The successful lipid emulsion usage for refractory cardiac arrest after brachial plexus block with bupivacaine was reported for the first time by Rosenblatt et al.[5] Also, several cases about reversal of cardiac and neurologic toxicity by local anesthetics using lipid emulsion were reported.[68] Oda and Ikeda[9] found that higher doses and concentrations of lipid binding bupivacaine were required to induce convulsion and cardiac arrest than those of free bupivacaine in rats. But it is not clear how lipid emulsion reverses the toxicity of local anesthetics. Recently, the “lipid sink” mechanism has explained that lipid globules surrounding bupivacaine creates decreased bupivacaine concentration.[10] Kuo and Akpa[11] had described the reduction of the tissue bupivacaine concentration by lipid binding through physiologically based pharmacokinetic (PBPK) model, and as the result the concentration of brain tissue could be reduced by 18% within the first 15 minutes. Another alterative theory is suggested about direct inotropic effect of lipid infusion. Stehr et al.[12] reported the significant positive inotropic effects after lipid application in the case of cardiac depression by bupivacaine. Guidelines for the use of lipid emulsion in resuscitation of local anesthetic toxicity have been introduced through the American Society of Regional Anesthesia (ASRA) and the American Heart Association.[13] The recommended direction is initial intravenous bolus of 20% lipid emulsion (approximately 1.5 ml/kg of lean body mass) immediately followed by continuous infusion (approximately 0.25–0.5 ml/kg/min) for roughly 10 minutes until recovery of vital signs appears.[14]

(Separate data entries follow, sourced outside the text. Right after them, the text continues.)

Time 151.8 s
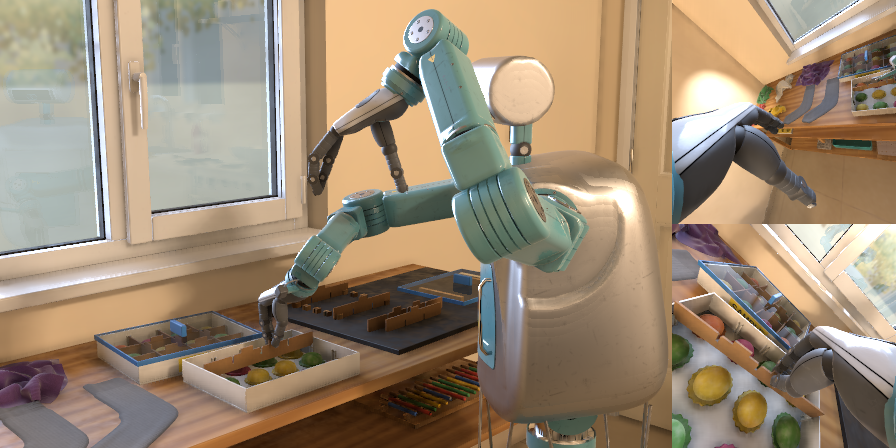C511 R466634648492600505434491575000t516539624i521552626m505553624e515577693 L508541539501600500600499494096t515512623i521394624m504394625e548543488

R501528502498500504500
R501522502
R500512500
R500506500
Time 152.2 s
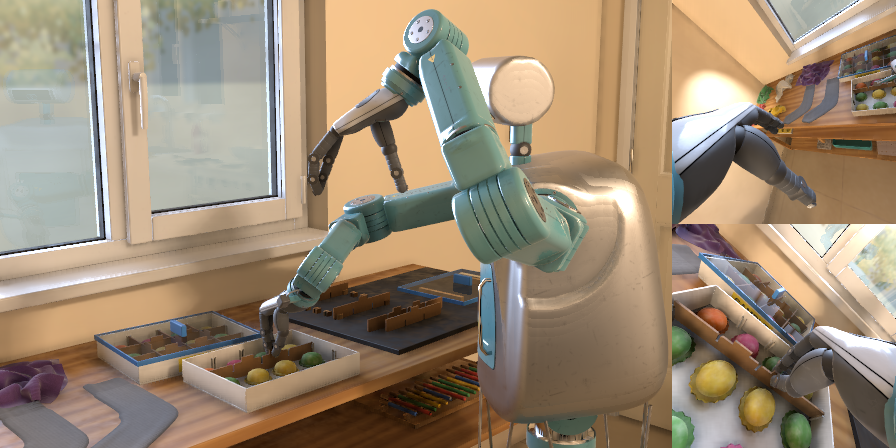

In this case, a larger dosage of infused lipid emulsion due to longer duration (30 minutes) than recommended by ARSA caused concern about the complications of lipid emulsion overdose. Some adverse effects of lipid emulsion have been reported including thrombophlebitis, seizure, immune dysfunction and lipid emboli to the splenic, cerebral, pulmonary circulation.[1517] Although its effects are transient, the incidence of lipid emboli may be related to the volume and rate of infusion, moreover it is associated with a rate exceeding 0.5 ml/kg/h of 20% intravenous lipid emulsion, which is less than the therapeutic dose of lipid emulsion.[18] However, Ozcan and Weinberg[19] reported that the lipid emulsion usage protocol of 1.5 ml/kg bolus plus 0.2–0.5 ml/kg/min for 10–30 minutes had not evoked any complications. And West et al.[20] reported that any complication of lipid emulsion was not detected in the case of overdose, which uses 2,000 ml of 20% intravenous fat emulsion over 4.5 hours (8.9 ml/kg/h).

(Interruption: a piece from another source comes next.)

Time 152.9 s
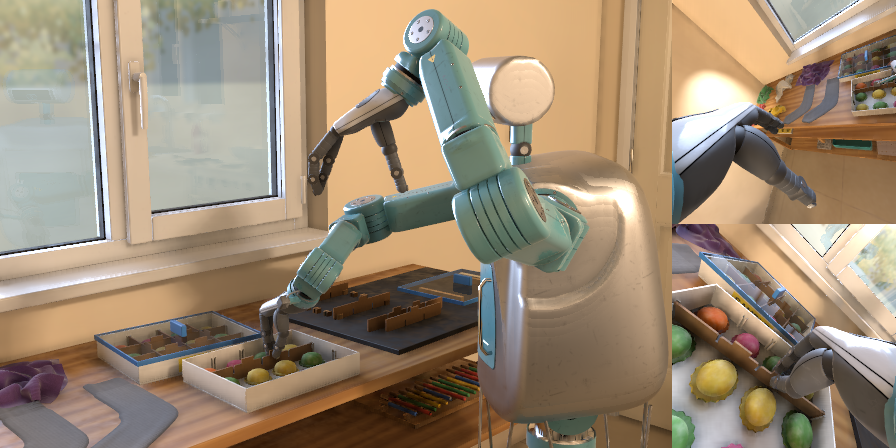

In conclusion, clinicians should understand and cope with the local anesthetic toxicity after peripheral nerve block. Also, the protocol about usage of lipid emulsion should be known well. For its moral problem, local anesthetic toxicity and lipid emulsion efficacy can never be subjected to controlled trials, so it is important that many cases are reported and shared to reveal the efficacy and risk of the intervention that can become a part of accepted practice. Some experiences are posted at ASRA recommendation, and many case reports and laboratory data have been published supporting this intervention, which needs more exact back-up data and supplementation.

No potential conflict of interest relevant to this article was reported.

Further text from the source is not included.